Dopo la fuga di Giulio, ho dovuto sopportare le incessanti prediche dei miei cugini. Si sentivano in diritto di sostituire il mio amato padre, ma papà non avrebbe mai ostacolato le mie scelte. Abbiamo discusso animatamente per tutta la settimana, con le loro parole che rimbalzavano come pugni nello stomaco. Il giorno del funerale, finalmente, mi è stata concessa una tregua. Erano così assorbiti nel criticare mia madre per non aver organizzato la veglia funebre a casa nostra, come vuole la tradizione, che hanno quasi ignorato la mia presenza.

«Non ci hai nemmeno lasciato salutare... vergognati!» urlò uno dei miei cugini, le sue parole infuocate come lame taglienti. Per mia madre, ormai, questi attacchi erano diventati la norma, e l'arte di ignorarli l'aveva perfezionata. Litighiamo durante le feste, i matrimoni e i funerali. Se non lo facciamo, ci lamentiamo che «alla cerimonia mancava lo spirito giusto» o che «l'evento era noioso». Non importa come ci scanniamo, siamo sempre lì l'uno per l'altro, soffocanti come una coperta troppo calda, anche quando preferiremmo allontanarci.

Nonna, travolta dal dolore, ha scatenato una crisi di pianto così violenta da far temere a una cugina un possibile attacco di cuore. La perdita del suo «unico figlio maschio, il più giovane» era, in effetti, devastante. Stringeva mia madre con una forza quasi disperata, mentre mia madre, per pudore e rispetto, evitava di piangere apertamente.

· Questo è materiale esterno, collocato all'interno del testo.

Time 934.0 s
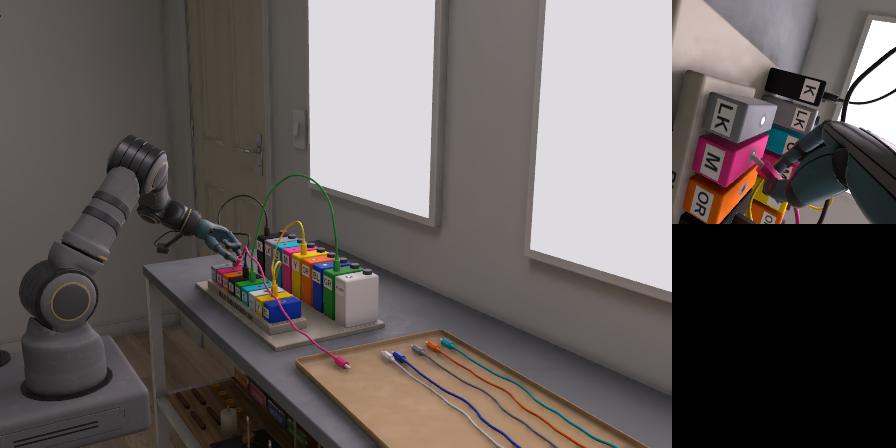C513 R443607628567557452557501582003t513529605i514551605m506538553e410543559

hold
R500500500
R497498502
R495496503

Abbiamo atteso di essere sole per cercare conforto, ma anche dopo quella notte, non avevamo ancora accettato la sua assenza. La mattina seguente, alle sette precise di lunedì, senza la sveglia a scandire il tempo, mia madre si è alzata cercando mio padre in ogni angolo della casa. Al suo posto, a preparare il caffè in cucina, c'ero io.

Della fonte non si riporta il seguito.